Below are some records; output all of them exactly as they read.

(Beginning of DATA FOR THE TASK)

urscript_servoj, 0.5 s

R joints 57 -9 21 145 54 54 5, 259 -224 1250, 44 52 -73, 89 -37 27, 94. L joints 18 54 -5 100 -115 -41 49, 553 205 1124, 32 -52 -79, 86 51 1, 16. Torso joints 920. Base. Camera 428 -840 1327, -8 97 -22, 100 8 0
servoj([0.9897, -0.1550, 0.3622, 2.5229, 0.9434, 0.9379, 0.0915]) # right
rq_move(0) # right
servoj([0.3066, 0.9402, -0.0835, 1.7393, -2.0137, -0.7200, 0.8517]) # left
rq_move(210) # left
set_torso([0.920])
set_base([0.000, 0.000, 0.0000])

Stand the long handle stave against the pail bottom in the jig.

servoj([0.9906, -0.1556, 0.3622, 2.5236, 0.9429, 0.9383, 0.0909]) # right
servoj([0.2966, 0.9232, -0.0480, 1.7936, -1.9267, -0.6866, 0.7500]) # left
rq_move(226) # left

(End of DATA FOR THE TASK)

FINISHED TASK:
urscript_servoj, 0.5 s

R joints 57 -9 21 145 54 54 5, 259 -224 1250, 44 52 -73, 89 -37 27, 94. L joints 18 54 -5 100 -115 -41 49, 553 205 1124, 32 -52 -79, 86 51 1, 16. Torso joints 920. Base. Camera 428 -840 1327, -8 97 -22, 100 8 0
servoj([0.9897, -0.1550, 0.3622, 2.5229, 0.9434, 0.9379, 0.0915]) # right
rq_move(0) # right
servoj([0.3066, 0.9402, -0.0835, 1.7393, -2.0137, -0.7200, 0.8517]) # left
rq_move(210) # left
set_torso([0.920])
set_base([0.000, 0.000, 0.0000])

Stand the long handle stave against the pail bottom in the jig.

servoj([0.9906, -0.1556, 0.3622, 2.5236, 0.9429, 0.9383, 0.0909]) # right
servoj([0.2966, 0.9232, -0.0480, 1.7936, -1.9267, -0.6866, 0.7500]) # left
rq_move(226) # left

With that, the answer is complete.